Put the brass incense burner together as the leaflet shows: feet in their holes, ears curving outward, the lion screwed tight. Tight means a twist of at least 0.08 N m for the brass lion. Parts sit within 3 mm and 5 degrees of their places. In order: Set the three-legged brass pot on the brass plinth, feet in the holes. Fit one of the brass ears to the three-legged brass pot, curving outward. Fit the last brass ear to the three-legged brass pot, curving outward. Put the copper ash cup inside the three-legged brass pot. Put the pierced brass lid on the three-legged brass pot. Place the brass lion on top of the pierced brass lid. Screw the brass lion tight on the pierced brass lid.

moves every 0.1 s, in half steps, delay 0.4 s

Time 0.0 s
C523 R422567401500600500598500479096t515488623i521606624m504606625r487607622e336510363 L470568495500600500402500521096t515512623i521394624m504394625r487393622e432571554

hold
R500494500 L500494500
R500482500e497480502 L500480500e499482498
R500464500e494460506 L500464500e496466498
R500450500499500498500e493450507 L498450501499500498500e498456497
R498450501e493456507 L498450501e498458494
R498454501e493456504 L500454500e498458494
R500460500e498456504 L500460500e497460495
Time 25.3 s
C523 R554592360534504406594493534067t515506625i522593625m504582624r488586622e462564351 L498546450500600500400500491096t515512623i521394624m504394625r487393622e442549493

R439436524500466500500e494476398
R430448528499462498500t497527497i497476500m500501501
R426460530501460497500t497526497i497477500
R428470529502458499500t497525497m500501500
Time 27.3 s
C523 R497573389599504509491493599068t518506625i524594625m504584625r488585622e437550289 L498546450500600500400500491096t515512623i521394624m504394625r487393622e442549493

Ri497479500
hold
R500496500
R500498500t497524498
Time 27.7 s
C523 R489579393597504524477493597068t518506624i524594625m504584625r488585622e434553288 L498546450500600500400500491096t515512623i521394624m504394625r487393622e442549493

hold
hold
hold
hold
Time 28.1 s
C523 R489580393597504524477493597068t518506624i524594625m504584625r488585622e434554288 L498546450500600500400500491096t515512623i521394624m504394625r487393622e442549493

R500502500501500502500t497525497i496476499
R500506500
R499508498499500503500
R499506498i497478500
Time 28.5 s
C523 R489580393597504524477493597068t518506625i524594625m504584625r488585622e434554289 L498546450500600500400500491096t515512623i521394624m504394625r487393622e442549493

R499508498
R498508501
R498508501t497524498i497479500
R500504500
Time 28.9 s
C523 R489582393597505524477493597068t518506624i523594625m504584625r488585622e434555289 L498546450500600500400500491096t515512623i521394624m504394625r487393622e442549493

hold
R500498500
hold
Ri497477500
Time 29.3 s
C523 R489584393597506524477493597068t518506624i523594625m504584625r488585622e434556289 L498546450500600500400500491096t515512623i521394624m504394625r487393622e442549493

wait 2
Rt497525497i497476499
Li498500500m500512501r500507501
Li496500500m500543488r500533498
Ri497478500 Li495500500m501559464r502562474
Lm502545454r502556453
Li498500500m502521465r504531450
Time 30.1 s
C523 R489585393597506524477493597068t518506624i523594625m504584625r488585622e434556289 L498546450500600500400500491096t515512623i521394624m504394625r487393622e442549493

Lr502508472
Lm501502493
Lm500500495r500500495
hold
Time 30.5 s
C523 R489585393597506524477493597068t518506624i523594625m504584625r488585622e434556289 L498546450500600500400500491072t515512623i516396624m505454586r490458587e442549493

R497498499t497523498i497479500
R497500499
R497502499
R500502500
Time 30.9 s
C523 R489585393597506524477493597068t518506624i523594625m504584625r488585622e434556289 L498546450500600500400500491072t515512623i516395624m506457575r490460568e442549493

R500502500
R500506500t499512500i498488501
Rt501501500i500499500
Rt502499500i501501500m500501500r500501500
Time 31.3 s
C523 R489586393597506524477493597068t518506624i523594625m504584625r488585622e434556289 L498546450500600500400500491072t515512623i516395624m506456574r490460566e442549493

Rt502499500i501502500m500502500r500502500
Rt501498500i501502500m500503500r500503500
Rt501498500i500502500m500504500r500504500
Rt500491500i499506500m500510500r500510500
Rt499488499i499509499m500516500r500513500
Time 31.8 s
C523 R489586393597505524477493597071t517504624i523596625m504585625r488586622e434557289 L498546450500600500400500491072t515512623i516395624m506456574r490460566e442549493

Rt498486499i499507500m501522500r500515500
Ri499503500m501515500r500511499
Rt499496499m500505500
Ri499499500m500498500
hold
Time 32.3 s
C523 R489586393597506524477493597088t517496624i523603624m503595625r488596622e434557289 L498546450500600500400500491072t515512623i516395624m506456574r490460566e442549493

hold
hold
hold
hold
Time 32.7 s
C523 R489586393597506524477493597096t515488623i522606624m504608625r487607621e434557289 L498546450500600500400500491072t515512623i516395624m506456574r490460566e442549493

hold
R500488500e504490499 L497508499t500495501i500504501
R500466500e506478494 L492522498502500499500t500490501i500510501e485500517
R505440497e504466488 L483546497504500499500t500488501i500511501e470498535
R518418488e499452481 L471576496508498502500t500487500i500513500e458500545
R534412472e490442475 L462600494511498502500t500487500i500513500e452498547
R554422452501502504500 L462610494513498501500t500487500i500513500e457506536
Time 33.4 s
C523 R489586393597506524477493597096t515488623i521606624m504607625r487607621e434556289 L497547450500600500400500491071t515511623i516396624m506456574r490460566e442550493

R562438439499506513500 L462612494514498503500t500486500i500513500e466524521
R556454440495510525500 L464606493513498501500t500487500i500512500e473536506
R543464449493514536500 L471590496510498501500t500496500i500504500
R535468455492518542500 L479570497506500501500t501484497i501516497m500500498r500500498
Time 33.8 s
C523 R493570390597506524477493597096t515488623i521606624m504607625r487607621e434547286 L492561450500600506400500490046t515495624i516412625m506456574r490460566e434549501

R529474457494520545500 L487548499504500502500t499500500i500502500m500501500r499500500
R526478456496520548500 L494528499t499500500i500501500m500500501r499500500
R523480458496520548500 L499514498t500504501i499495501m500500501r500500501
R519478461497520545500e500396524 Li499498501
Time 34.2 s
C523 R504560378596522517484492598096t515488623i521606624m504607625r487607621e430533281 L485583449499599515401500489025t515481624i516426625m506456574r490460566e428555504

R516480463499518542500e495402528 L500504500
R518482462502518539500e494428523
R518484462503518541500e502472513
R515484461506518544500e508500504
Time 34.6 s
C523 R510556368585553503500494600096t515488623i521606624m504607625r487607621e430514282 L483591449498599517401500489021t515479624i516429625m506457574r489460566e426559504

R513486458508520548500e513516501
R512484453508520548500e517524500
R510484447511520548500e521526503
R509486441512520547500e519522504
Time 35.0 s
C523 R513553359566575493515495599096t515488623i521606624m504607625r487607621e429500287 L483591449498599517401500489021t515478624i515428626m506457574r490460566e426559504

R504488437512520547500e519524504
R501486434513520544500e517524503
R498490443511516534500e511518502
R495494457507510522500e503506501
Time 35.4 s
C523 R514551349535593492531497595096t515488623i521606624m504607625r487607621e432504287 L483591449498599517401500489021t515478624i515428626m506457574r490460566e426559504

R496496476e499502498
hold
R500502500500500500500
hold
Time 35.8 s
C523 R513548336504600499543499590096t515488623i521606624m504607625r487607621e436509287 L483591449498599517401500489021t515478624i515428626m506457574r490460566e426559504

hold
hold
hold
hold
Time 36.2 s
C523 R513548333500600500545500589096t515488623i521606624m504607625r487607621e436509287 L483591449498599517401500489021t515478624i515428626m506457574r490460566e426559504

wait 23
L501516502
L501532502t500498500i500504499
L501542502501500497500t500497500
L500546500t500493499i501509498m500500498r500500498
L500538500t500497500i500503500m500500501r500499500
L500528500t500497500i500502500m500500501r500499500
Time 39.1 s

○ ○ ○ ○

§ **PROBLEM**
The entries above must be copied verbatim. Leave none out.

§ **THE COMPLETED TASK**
Put the brass incense burner together as the leaflet shows: feet in their holes, ears curving outward, the lion screwed tight. Tight means a twist of at least 0.08 N m for the brass lion. Parts sit within 3 mm and 5 degrees of their places. In order: Set the three-legged brass pot on the brass plinth, feet in the holes. Fit one of the brass ears to the three-legged brass pot, curving outward. Fit the last brass ear to the three-legged brass pot, curving outward. Put the copper ash cup inside the three-legged brass pot. Put the pierced brass lid on the three-legged brass pot. Place the brass lion on top of the pierced brass lid. Screw the brass lion tight on the pierced brass lid.

moves every 0.1 s, in half steps, delay 0.4 s

Time 0.0 s
C523 R422567401500600500598500479096t515488623i521606624m504606625r487607622e336510363 L470568495500600500402500521096t515512623i521394624m504394625r487393622e432571554

hold
R500494500 L500494500
R500482500e497480502 L500480500e499482498
R500464500e494460506 L500464500e496466498
R500450500499500498500e493450507 L498450501499500498500e498456497
R498450501e493456507 L498450501e498458494
R498454501e493456504 L500454500e498458494
R500460500e498456504 L500460500e497460495
Time 25.3 s
C523 R554592360534504406594493534067t515506625i522593625m504582624r488586622e462564351 L498546450500600500400500491096t515512623i521394624m504394625r487393622e442549493

R439436524500466500500e494476398
R430448528499462498500t497527497i497476500m500501501
R426460530501460497500t497526497i497477500
R428470529502458499500t497525497m500501500
Time 27.3 s
C523 R497573389599504509491493599068t518506625i524594625m504584625r488585622e437550289 L498546450500600500400500491096t515512623i521394624m504394625r487393622e442549493

Ri497479500
hold
R500496500
R500498500t497524498
Time 27.7 s
C523 R489579393597504524477493597068t518506624i524594625m504584625r488585622e434553288 L498546450500600500400500491096t515512623i521394624m504394625r487393622e442549493

hold
hold
hold
hold
Time 28.1 s
C523 R489580393597504524477493597068t518506624i524594625m504584625r488585622e434554288 L498546450500600500400500491096t515512623i521394624m504394625r487393622e442549493

R500502500501500502500t497525497i496476499
R500506500
R499508498499500503500
R499506498i497478500
Time 28.5 s
C523 R489580393597504524477493597068t518506625i524594625m504584625r488585622e434554289 L498546450500600500400500491096t515512623i521394624m504394625r487393622e442549493

R499508498
R498508501
R498508501t497524498i497479500
R500504500
Time 28.9 s
C523 R489582393597505524477493597068t518506624i523594625m504584625r488585622e434555289 L498546450500600500400500491096t515512623i521394624m504394625r487393622e442549493

hold
R500498500
hold
Ri497477500
Time 29.3 s
C523 R489584393597506524477493597068t518506624i523594625m504584625r488585622e434556289 L498546450500600500400500491096t515512623i521394624m504394625r487393622e442549493

wait 2
Rt497525497i497476499
Li498500500m500512501r500507501
Li496500500m500543488r500533498
Ri497478500 Li495500500m501559464r502562474
Lm502545454r502556453
Li498500500m502521465r504531450
Time 30.1 s
C523 R489585393597506524477493597068t518506624i523594625m504584625r488585622e434556289 L498546450500600500400500491096t515512623i521394624m504394625r487393622e442549493

Lr502508472
Lm501502493
Lm500500495r500500495
hold
Time 30.5 s
C523 R489585393597506524477493597068t518506624i523594625m504584625r488585622e434556289 L498546450500600500400500491072t515512623i516396624m505454586r490458587e442549493

R497498499t497523498i497479500
R497500499
R497502499
R500502500
Time 30.9 s
C523 R489585393597506524477493597068t518506624i523594625m504584625r488585622e434556289 L498546450500600500400500491072t515512623i516395624m506457575r490460568e442549493

R500502500
R500506500t499512500i498488501
Rt501501500i500499500
Rt502499500i501501500m500501500r500501500
Time 31.3 s
C523 R489586393597506524477493597068t518506624i523594625m504584625r488585622e434556289 L498546450500600500400500491072t515512623i516395624m506456574r490460566e442549493

Rt502499500i501502500m500502500r500502500
Rt501498500i501502500m500503500r500503500
Rt501498500i500502500m500504500r500504500
Rt500491500i499506500m500510500r500510500
Rt499488499i499509499m500516500r500513500
Time 31.8 s
C523 R489586393597505524477493597071t517504624i523596625m504585625r488586622e434557289 L498546450500600500400500491072t515512623i516395624m506456574r490460566e442549493

Rt498486499i499507500m501522500r500515500
Ri499503500m501515500r500511499
Rt499496499m500505500
Ri499499500m500498500
hold
Time 32.3 s
C523 R489586393597506524477493597088t517496624i523603624m503595625r488596622e434557289 L498546450500600500400500491072t515512623i516395624m506456574r490460566e442549493

hold
hold
hold
hold
Time 32.7 s
C523 R489586393597506524477493597096t515488623i522606624m504608625r487607621e434557289 L498546450500600500400500491072t515512623i516395624m506456574r490460566e442549493

hold
R500488500e504490499 L497508499t500495501i500504501
R500466500e506478494 L492522498502500499500t500490501i500510501e485500517
R505440497e504466488 L483546497504500499500t500488501i500511501e470498535
R518418488e499452481 L471576496508498502500t500487500i500513500e458500545
R534412472e490442475 L462600494511498502500t500487500i500513500e452498547
R554422452501502504500 L462610494513498501500t500487500i500513500e457506536
Time 33.4 s
C523 R489586393597506524477493597096t515488623i521606624m504607625r487607621e434556289 L497547450500600500400500491071t515511623i516396624m506456574r490460566e442550493

R562438439499506513500 L462612494514498503500t500486500i500513500e466524521
R556454440495510525500 L464606493513498501500t500487500i500512500e473536506
R543464449493514536500 L471590496510498501500t500496500i500504500
R535468455492518542500 L479570497506500501500t501484497i501516497m500500498r500500498
Time 33.8 s
C523 R493570390597506524477493597096t515488623i521606624m504607625r487607621e434547286 L492561450500600506400500490046t515495624i516412625m506456574r490460566e434549501

R529474457494520545500 L487548499504500502500t499500500i500502500m500501500r499500500
R526478456496520548500 L494528499t499500500i500501500m500500501r499500500
R523480458496520548500 L499514498t500504501i499495501m500500501r500500501
R519478461497520545500e500396524 Li499498501
Time 34.2 s
C523 R504560378596522517484492598096t515488623i521606624m504607625r487607621e430533281 L485583449499599515401500489025t515481624i516426625m506456574r490460566e428555504

R516480463499518542500e495402528 L500504500
R518482462502518539500e494428523
R518484462503518541500e502472513
R515484461506518544500e508500504
Time 34.6 s
C523 R510556368585553503500494600096t515488623i521606624m504607625r487607621e430514282 L483591449498599517401500489021t515479624i516429625m506457574r489460566e426559504

R513486458508520548500e513516501
R512484453508520548500e517524500
R510484447511520548500e521526503
R509486441512520547500e519522504
Time 35.0 s
C523 R513553359566575493515495599096t515488623i521606624m504607625r487607621e429500287 L483591449498599517401500489021t515478624i515428626m506457574r490460566e426559504

R504488437512520547500e519524504
R501486434513520544500e517524503
R498490443511516534500e511518502
R495494457507510522500e503506501
Time 35.4 s
C523 R514551349535593492531497595096t515488623i521606624m504607625r487607621e432504287 L483591449498599517401500489021t515478624i515428626m506457574r490460566e426559504

R496496476e499502498
hold
R500502500500500500500
hold
Time 35.8 s
C523 R513548336504600499543499590096t515488623i521606624m504607625r487607621e436509287 L483591449498599517401500489021t515478624i515428626m506457574r490460566e426559504

hold
hold
hold
hold
Time 36.2 s
C523 R513548333500600500545500589096t515488623i521606624m504607625r487607621e436509287 L483591449498599517401500489021t515478624i515428626m506457574r490460566e426559504

wait 23
L501516502
L501532502t500498500i500504499
L501542502501500497500t500497500
L500546500t500493499i501509498m500500498r500500498
L500538500t500497500i500503500m500500501r500499500
L500528500t500497500i500502500m500500501r500499500
Time 39.1 s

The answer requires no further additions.